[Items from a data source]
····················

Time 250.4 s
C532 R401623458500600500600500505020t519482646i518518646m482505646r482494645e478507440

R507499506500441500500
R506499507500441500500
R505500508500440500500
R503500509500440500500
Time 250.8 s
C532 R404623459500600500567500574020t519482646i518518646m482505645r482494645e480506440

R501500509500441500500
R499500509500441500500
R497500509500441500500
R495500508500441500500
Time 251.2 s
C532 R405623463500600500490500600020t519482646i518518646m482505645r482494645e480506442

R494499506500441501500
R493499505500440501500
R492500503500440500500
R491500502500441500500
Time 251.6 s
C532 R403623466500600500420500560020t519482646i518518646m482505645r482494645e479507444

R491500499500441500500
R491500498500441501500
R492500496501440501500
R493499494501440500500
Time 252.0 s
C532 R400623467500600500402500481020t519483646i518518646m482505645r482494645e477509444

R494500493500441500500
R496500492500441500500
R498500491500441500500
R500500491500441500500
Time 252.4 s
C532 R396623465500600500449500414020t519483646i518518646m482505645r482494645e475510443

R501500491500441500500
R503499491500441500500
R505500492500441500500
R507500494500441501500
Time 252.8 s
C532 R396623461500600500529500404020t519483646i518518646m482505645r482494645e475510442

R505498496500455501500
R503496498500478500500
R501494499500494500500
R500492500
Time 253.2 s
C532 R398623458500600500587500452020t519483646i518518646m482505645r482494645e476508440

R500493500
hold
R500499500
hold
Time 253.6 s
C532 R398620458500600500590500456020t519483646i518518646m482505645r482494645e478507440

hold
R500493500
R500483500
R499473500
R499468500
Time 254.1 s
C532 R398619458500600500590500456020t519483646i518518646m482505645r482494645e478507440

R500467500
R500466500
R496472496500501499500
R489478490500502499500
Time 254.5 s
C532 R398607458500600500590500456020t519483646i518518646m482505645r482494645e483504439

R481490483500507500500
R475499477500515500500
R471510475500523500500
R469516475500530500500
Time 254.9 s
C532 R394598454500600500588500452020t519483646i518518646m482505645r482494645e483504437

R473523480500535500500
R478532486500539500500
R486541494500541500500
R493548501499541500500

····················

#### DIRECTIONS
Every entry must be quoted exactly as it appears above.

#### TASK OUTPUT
Time 250.4 s
C532 R401623458500600500600500505020t519482646i518518646m482505646r482494645e478507440

R507499506500441500500
R506499507500441500500
R505500508500440500500
R503500509500440500500
Time 250.8 s
C532 R404623459500600500567500574020t519482646i518518646m482505645r482494645e480506440

R501500509500441500500
R499500509500441500500
R497500509500441500500
R495500508500441500500
Time 251.2 s
C532 R405623463500600500490500600020t519482646i518518646m482505645r482494645e480506442

R494499506500441501500
R493499505500440501500
R492500503500440500500
R491500502500441500500
Time 251.6 s
C532 R403623466500600500420500560020t519482646i518518646m482505645r482494645e479507444

R491500499500441500500
R491500498500441501500
R492500496501440501500
R493499494501440500500
Time 252.0 s
C532 R400623467500600500402500481020t519483646i518518646m482505645r482494645e477509444

R494500493500441500500
R496500492500441500500
R498500491500441500500
R500500491500441500500
Time 252.4 s
C532 R396623465500600500449500414020t519483646i518518646m482505645r482494645e475510443

R501500491500441500500
R503499491500441500500
R505500492500441500500
R507500494500441501500
Time 252.8 s
C532 R396623461500600500529500404020t519483646i518518646m482505645r482494645e475510442

R505498496500455501500
R503496498500478500500
R501494499500494500500
R500492500
Time 253.2 s
C532 R398623458500600500587500452020t519483646i518518646m482505645r482494645e476508440

R500493500
hold
R500499500
hold
Time 253.6 s
C532 R398620458500600500590500456020t519483646i518518646m482505645r482494645e478507440

hold
R500493500
R500483500
R499473500
R499468500
Time 254.1 s
C532 R398619458500600500590500456020t519483646i518518646m482505645r482494645e478507440

R500467500
R500466500
R496472496500501499500
R489478490500502499500
Time 254.5 s
C532 R398607458500600500590500456020t519483646i518518646m482505645r482494645e483504439

R481490483500507500500
R475499477500515500500
R471510475500523500500
R469516475500530500500
Time 254.9 s
C532 R394598454500600500588500452020t519483646i518518646m482505645r482494645e483504437

R473523480500535500500
R478532486500539500500
R486541494500541500500
R493548501499541500500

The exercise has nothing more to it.